Connecting data across the supply chain provides a strong argument to use cloud-based technology for analytics. The immensity of this connected data, and the perceived need to apply ever more complex analytic tools, strengthens this case.

“With the growing complexity of semiconductor manufacturing processes, simple statistical or heuristics-based algorithms alone are not enough. The amount of data collected during the process is increasing and the data types are not as simple as just voltage/power/frequency. A more flexible data model is needed. To answer that, we see a clear shift to deep data analytics powered by machine learning,” said proteanTecs’ Sever. “To address the siloed data, the industry is moving to cloud computing, which allows running complex and ever-evolving algorithms, and enables a scalable data model that can grow and allow versatility of data types. These include on-chip measurements, which serve as the basis for a common data language called Universal Chip Telemetry (UCT).”

New capabilities
Combining data across silos and throughout the semiconductor lifecycle is incredibly complex, which is why there is so much focus on using AI/machine learning algorithms to help make sense of all of this data and identify relationships and patterns. But it also is fostering new relationships between companies that historically existed in separate silos.

The recent investment by Advantest in PDF Solutions is a case in point. “The PDF Exensio platform enables better collaboration across the supply chain,” said Jeff David, vice president of AI solutions at PDF Solutions. “As a major ATE vendor, Advantest brings their cloud-powered technology, customer relationships and massive global footprint. We bring all that data together from all these different sources. Then, working with Advantest, we can deploy machine learning models and various use cases that require different time domain constraints. For test facilities these time constraints can be real time, near real time, or post process.”

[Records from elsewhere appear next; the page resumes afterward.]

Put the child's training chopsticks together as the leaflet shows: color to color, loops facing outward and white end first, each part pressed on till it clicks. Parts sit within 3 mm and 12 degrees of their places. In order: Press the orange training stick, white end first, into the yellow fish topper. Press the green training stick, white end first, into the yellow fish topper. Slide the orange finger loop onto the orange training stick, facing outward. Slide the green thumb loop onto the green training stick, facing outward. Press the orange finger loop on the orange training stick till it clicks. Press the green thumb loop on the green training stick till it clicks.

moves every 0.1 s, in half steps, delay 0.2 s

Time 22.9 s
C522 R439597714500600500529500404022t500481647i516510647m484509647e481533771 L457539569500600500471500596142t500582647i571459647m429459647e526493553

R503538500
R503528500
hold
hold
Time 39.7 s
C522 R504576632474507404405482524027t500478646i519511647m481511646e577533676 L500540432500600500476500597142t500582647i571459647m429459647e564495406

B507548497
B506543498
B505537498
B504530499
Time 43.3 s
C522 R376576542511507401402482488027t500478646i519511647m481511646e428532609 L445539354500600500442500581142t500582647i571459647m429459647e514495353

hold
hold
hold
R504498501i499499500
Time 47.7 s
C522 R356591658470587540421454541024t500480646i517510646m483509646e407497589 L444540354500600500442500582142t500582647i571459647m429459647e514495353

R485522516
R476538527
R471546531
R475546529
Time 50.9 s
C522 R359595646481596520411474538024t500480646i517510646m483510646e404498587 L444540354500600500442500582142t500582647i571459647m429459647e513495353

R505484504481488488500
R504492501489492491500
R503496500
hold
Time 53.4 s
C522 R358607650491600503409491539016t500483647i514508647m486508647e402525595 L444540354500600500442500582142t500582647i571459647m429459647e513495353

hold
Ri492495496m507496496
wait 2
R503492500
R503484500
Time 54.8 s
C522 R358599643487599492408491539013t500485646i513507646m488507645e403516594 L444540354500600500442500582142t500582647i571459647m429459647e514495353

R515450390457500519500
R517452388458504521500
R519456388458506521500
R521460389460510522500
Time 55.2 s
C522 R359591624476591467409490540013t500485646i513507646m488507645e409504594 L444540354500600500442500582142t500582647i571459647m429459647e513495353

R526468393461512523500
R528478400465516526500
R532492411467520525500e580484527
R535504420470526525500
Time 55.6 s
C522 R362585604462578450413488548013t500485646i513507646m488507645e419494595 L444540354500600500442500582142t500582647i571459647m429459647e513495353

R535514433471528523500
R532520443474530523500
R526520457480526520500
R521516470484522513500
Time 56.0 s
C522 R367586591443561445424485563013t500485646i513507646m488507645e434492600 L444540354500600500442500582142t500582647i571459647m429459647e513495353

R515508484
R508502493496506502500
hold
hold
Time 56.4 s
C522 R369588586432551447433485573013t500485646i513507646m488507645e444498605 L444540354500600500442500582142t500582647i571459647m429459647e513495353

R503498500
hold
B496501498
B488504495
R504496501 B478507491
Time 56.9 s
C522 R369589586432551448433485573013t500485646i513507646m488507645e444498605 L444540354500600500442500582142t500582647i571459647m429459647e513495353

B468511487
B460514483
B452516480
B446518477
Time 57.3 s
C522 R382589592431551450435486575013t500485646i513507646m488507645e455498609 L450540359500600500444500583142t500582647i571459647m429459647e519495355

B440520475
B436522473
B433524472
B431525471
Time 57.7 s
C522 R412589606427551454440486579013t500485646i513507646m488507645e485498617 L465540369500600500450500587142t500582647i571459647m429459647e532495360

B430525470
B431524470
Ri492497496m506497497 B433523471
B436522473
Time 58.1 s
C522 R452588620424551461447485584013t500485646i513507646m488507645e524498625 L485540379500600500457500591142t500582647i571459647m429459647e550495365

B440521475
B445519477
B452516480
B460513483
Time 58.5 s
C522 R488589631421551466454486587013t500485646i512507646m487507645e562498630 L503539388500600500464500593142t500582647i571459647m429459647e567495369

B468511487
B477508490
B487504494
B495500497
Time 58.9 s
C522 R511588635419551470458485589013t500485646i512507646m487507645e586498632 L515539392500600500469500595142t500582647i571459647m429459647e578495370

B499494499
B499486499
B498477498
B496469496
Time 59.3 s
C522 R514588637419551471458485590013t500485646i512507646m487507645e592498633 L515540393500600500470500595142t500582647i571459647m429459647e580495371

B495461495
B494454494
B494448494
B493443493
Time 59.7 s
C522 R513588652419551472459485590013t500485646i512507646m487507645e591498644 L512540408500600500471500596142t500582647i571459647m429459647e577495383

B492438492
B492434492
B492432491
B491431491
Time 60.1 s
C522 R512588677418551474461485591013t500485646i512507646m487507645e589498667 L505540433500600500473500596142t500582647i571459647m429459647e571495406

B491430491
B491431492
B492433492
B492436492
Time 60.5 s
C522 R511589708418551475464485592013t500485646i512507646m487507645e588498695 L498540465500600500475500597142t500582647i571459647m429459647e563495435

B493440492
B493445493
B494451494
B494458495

Synopsys’ acquisition of Moortec, Siemens’ acquisition of UltraSoC, National Instruments’ purchase of OptimalPlus, and Ansys’ acquisition of Gear Design Solutions are all the result of similar trends to utilize data more effectively.

Slow adoption
Yet with all the potential benefit that a cloud computing solution offers, reluctance remains. Analytic companies point to their customers’ data security and data transmission concerns as the primary reasons.

“It is mostly related to data security and privacy and this makes perfect sense,” said Sever. “The manufacturing data, as well as quality and reliability information gathered during these processes, have direct impact on the company’s business aspects such as direct costs, warranties, and liabilities, and is one of their key sensitivities. Platform vendors need to understand and respect this, but at the same time build the data security and access control to alleviate these risks.”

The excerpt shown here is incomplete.